The following utilities are available using sfftk:

  • sff convert: Conversion of application-specific segmentation file formats to EMDB-SFF. Currently, sfftk supports the following formats:
    • AmiraMesh (.am)
    • Amira HyperSurface (.surf)
    • Segger (.seg)
    • EMDB Map masks (.map)
    • Stereolithography (.stl)
    • IMOD (.mod)
  • sff notes: Annotation of EMDB-SFF files.
  • sff view: Brief summaries of segmentation files.

Download

The latest development version (version 0.1.dev0) of sfftk may be downloaded/installed from PyPI or the source may be obtained from CCP-EM.


Publications

  1. Patwardhan, Ardan, Robert Brandt, Sarah J. Butcher, Lucy Collinson, David Gault, Kay Grünewald, Corey Hecksel et al. Building bridges between cellular and molecular structural biology. eLife 6 (2017).
  2. Patwardhan, Ardan, Alun Ashton, Robert Brandt, Sarah Butcher, Raffaella Carzaniga, Wah Chiu, Lucy Collinson et al. A 3D cellular context for the macromolecular world. Nature structural & molecular biology 21, no. 10 (2014): 841-845.
  3. Patwardhan, Ardan, José-Maria Carazo, Bridget Carragher, Richard Henderson, J. Bernard Heymann, Emma Hill, Grant J. Jensen et al. Data management challenges in three-dimensional EM. Nature structural & molecular biology 19, no. 12 (2012): 1203-1207.
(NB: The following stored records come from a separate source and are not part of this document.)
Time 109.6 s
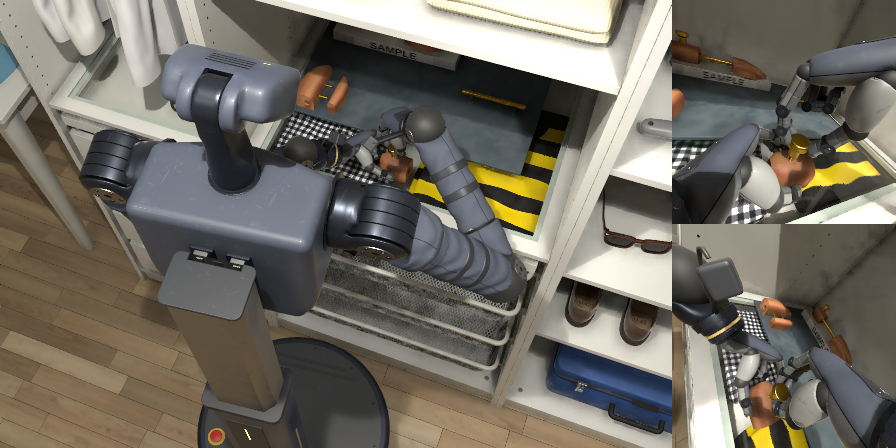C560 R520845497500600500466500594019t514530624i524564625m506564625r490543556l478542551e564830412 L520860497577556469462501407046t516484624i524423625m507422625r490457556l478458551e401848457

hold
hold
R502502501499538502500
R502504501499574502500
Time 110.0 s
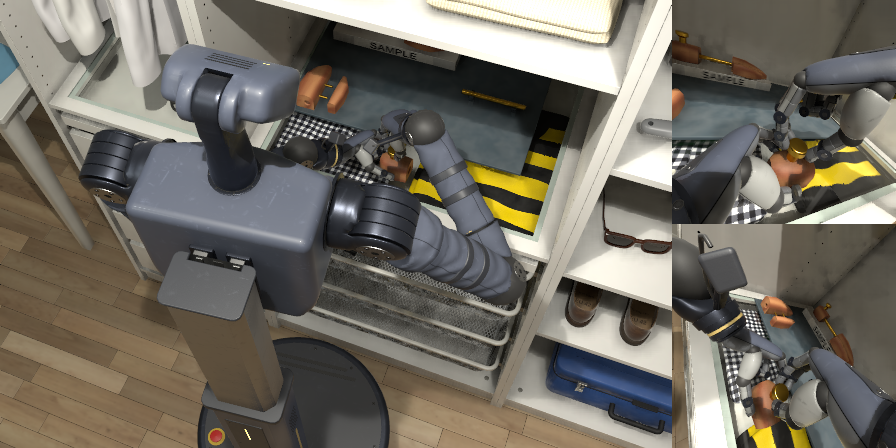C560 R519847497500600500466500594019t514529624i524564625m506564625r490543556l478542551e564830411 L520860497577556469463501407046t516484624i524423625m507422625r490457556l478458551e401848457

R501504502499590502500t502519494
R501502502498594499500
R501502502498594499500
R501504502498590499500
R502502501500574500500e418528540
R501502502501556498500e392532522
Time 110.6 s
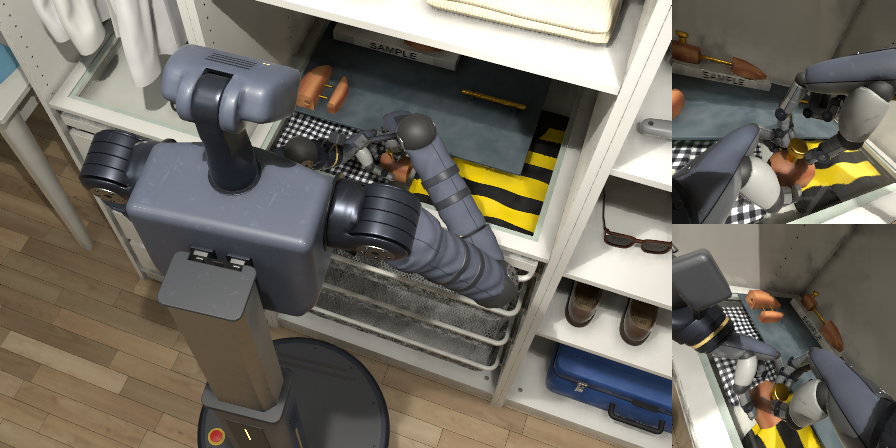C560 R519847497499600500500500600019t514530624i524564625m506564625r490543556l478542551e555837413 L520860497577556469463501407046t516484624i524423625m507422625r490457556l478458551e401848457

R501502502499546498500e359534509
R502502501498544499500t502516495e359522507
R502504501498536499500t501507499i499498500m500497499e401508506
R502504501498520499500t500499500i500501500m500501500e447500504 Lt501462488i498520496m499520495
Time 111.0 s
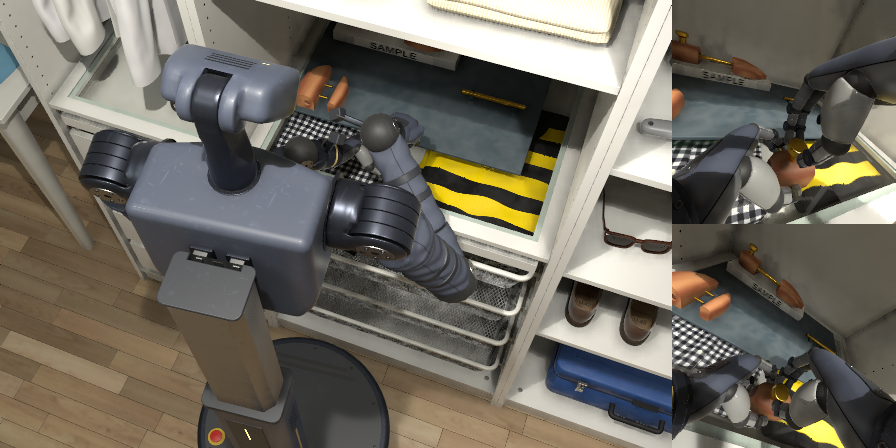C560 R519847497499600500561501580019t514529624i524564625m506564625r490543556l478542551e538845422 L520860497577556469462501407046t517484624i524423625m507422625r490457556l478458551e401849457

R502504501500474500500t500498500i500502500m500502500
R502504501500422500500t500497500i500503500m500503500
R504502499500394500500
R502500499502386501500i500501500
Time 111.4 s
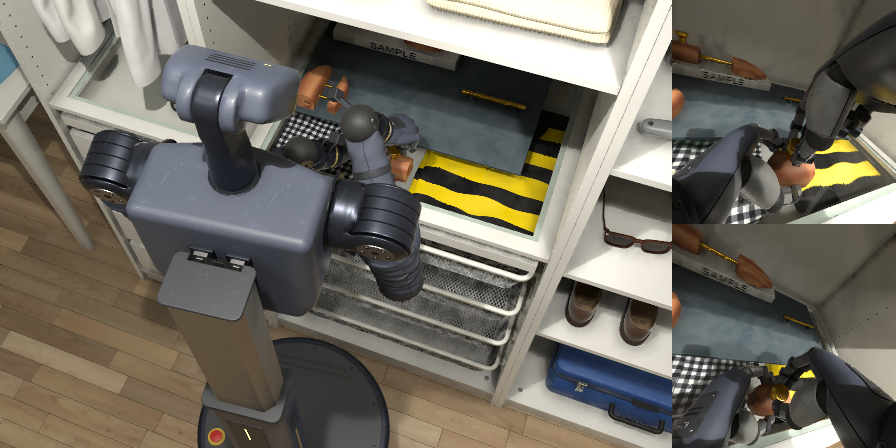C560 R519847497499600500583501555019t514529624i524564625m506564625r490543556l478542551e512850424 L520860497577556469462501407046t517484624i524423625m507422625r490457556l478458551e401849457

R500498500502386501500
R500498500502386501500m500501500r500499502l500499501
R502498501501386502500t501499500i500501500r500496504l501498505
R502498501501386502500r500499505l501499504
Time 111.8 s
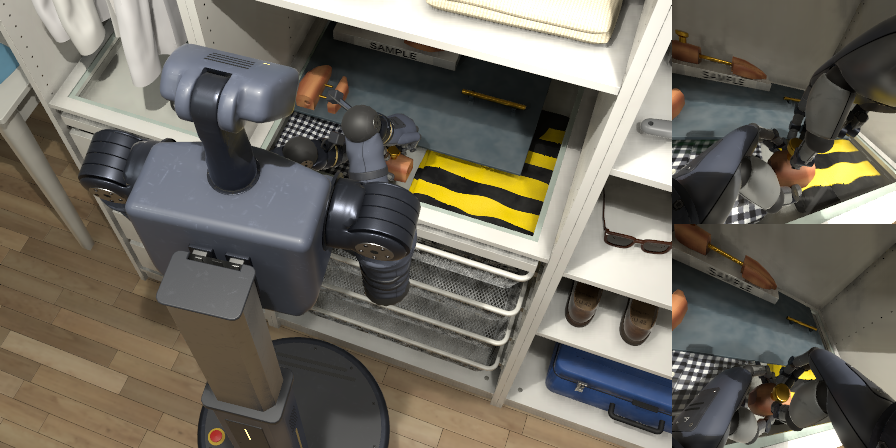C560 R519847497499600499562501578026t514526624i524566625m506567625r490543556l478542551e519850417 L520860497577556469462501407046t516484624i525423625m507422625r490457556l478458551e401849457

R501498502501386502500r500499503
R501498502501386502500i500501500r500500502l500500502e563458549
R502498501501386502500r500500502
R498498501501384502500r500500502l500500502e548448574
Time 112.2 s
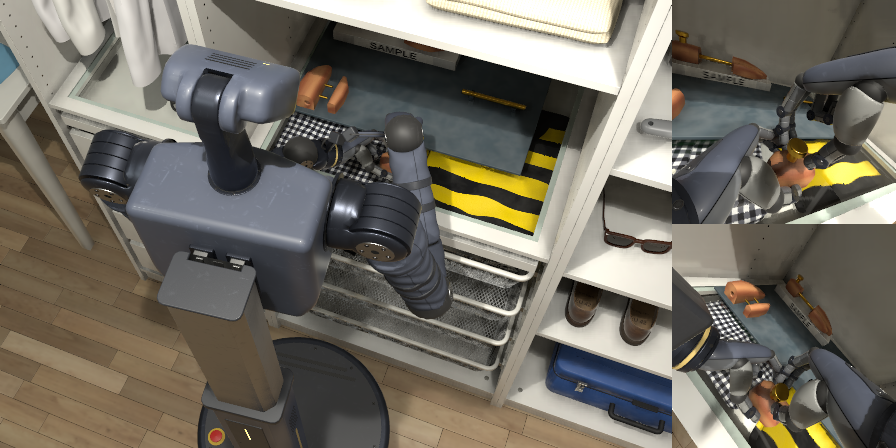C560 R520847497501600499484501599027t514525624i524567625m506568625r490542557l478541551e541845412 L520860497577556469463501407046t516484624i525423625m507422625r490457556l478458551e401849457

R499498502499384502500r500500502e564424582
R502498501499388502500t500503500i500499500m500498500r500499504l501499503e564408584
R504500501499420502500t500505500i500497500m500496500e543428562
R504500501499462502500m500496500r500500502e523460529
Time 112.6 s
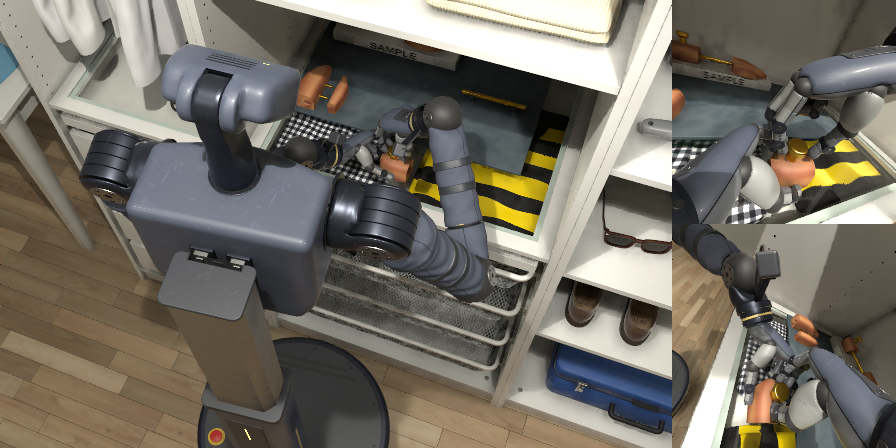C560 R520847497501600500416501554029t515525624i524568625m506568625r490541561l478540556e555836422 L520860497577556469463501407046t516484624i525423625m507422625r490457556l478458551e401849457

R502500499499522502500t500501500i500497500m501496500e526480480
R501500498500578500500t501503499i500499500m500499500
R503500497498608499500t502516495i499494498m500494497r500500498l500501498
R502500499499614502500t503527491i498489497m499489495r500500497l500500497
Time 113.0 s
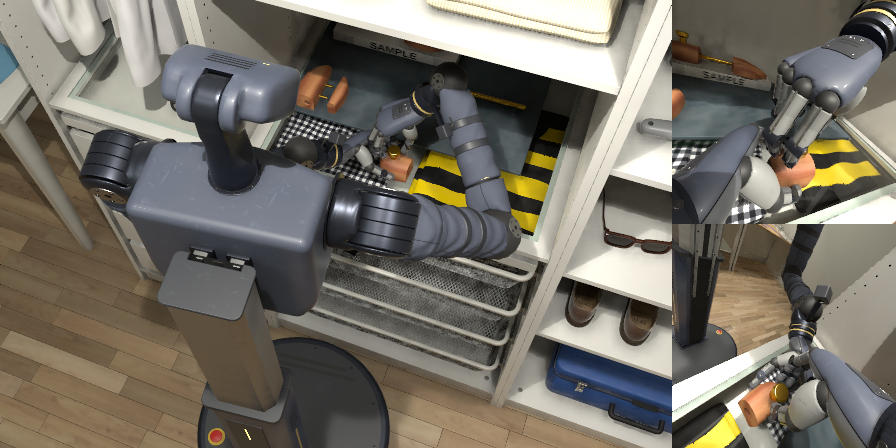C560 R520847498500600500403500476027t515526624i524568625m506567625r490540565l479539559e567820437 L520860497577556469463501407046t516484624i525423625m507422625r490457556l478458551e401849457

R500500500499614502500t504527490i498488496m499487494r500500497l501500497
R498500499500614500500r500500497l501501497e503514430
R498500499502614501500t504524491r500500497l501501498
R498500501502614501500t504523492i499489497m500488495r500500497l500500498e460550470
Fourier shell correlation (FSC) model

Fourier shell correlation is the most widely used method for assessing resolution of maps deposited to the EMDB archive.


  • Current FSC model
  • Proposed FSC model
  • The FSC curve depends on a number of parameters such as the mask and symmetry applied, and its interpretation depends on the threshold criteria. The new FSC data model provides the means to comprehensively describe these factors.